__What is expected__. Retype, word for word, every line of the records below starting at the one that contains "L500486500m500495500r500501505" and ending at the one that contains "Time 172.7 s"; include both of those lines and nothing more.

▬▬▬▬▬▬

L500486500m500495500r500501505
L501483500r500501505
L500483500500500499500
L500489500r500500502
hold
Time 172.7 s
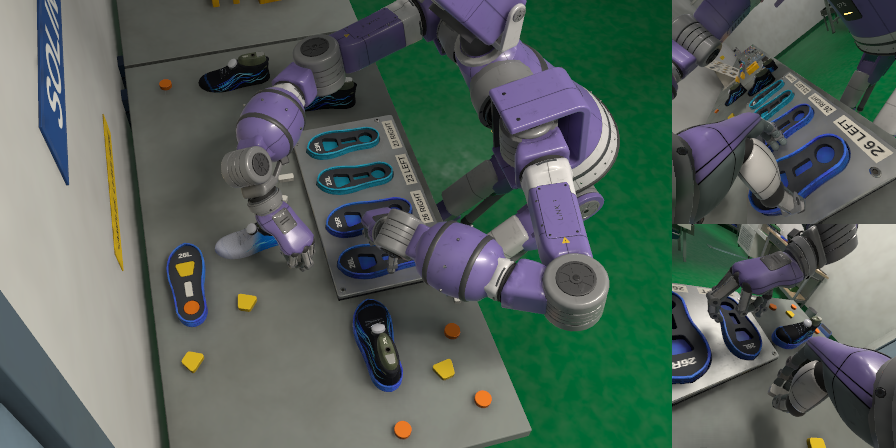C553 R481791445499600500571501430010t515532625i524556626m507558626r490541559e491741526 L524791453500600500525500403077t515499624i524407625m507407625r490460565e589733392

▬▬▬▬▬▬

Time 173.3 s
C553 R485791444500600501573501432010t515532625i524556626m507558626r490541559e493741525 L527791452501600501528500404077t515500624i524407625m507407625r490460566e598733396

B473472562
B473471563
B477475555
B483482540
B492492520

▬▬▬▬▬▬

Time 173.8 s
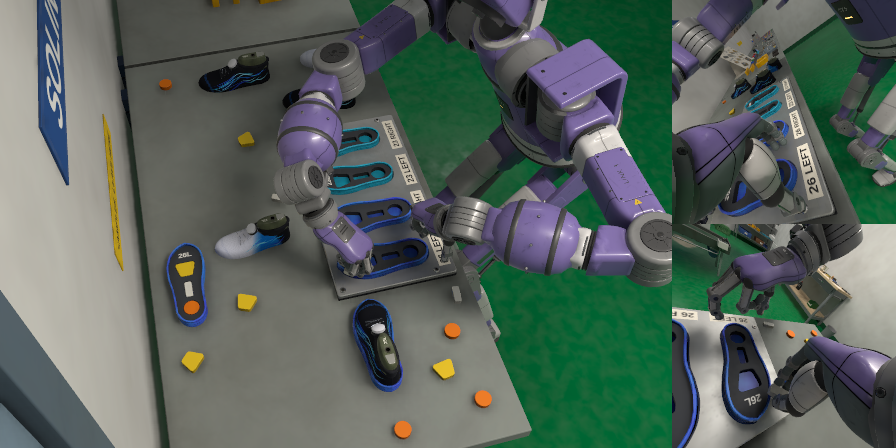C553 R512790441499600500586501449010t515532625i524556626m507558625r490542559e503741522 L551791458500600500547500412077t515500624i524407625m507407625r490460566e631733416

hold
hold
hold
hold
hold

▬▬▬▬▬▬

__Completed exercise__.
L500486500m500495500r500501505
L501483500r500501505
L500483500500500499500
L500489500r500500502
hold
Time 172.7 s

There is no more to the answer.